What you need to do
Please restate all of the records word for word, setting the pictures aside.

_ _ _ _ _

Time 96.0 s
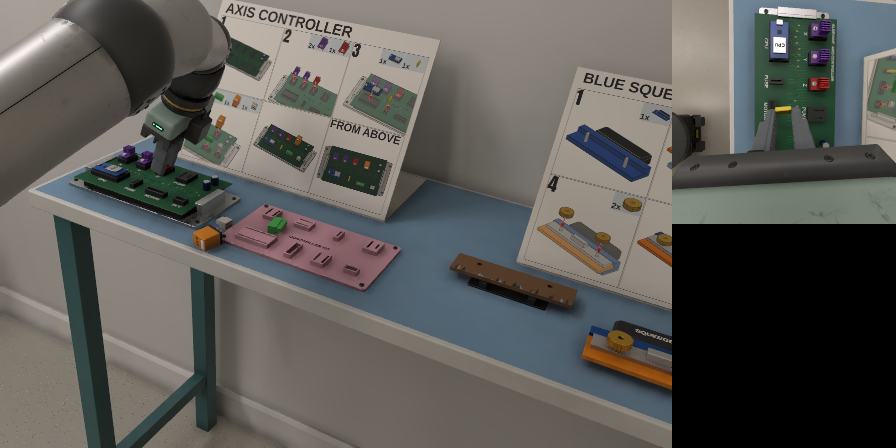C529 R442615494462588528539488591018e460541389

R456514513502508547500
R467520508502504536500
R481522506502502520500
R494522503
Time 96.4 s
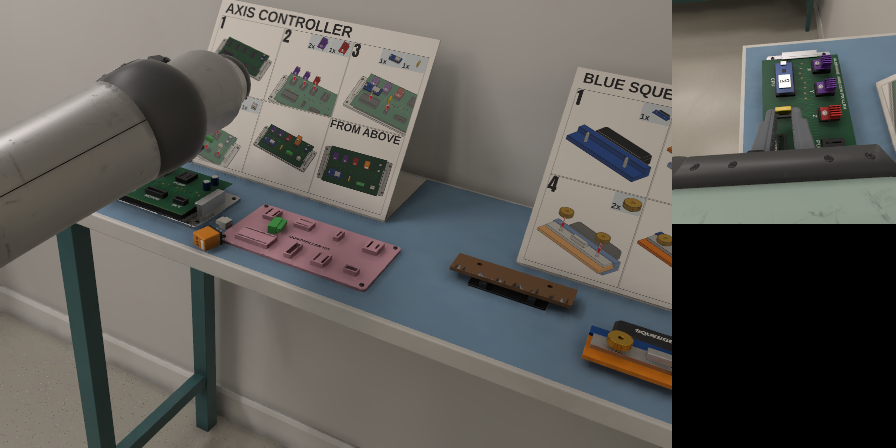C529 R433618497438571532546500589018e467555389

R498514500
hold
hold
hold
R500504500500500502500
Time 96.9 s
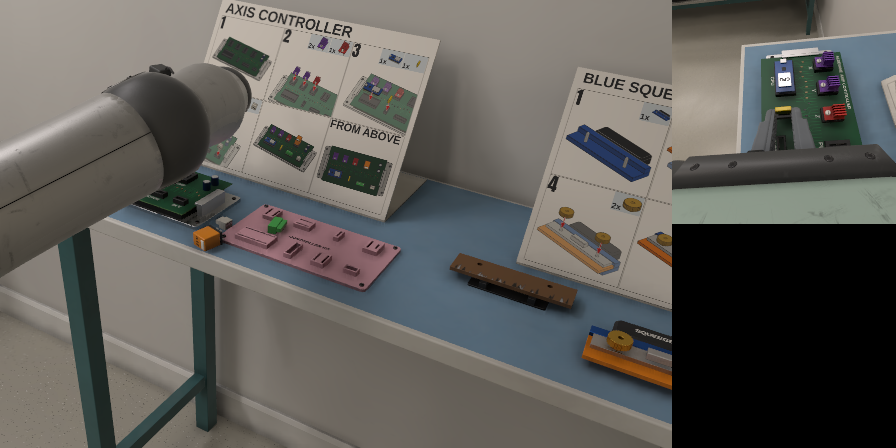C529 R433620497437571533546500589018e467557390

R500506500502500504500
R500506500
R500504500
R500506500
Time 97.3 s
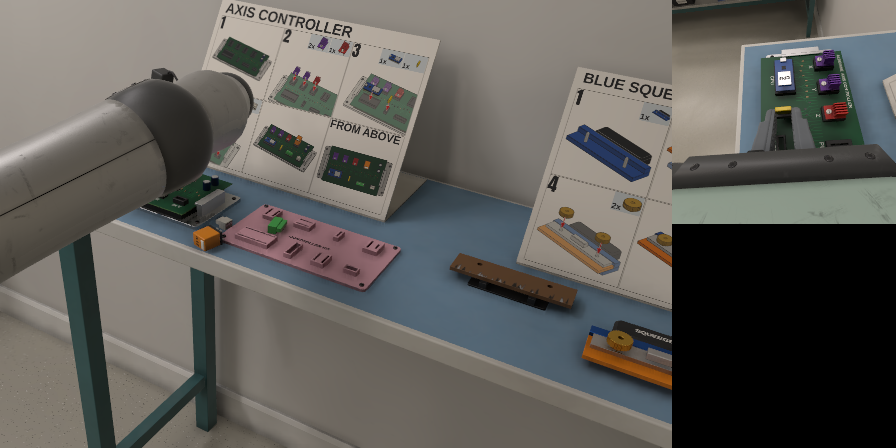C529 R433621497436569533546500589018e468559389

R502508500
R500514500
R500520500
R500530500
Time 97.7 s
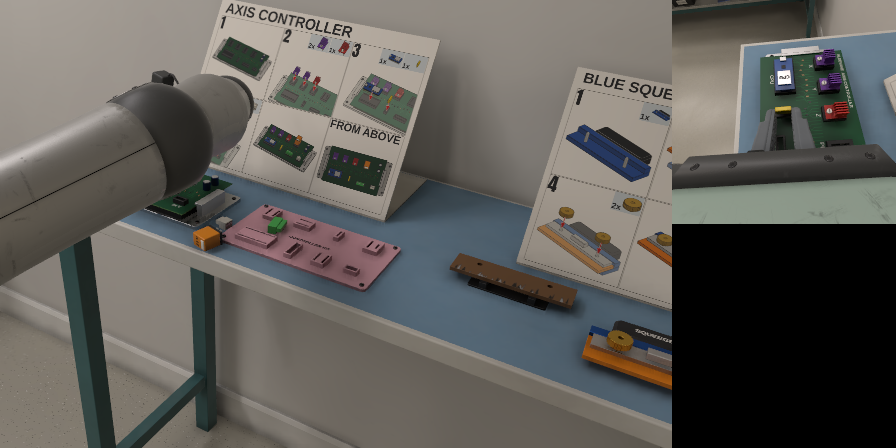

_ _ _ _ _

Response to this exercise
Time 96.0 s
C529 R442615494462588528539488591018e460541389

R456514513502508547500
R467520508502504536500
R481522506502502520500
R494522503
Time 96.4 s
C529 R433618497438571532546500589018e467555389

R498514500
hold
hold
hold
R500504500500500502500
Time 96.9 s
C529 R433620497437571533546500589018e467557390

R500506500502500504500
R500506500
R500504500
R500506500
Time 97.3 s
C529 R433621497436569533546500589018e468559389

R502508500
R500514500
R500520500
R500530500
Time 97.7 s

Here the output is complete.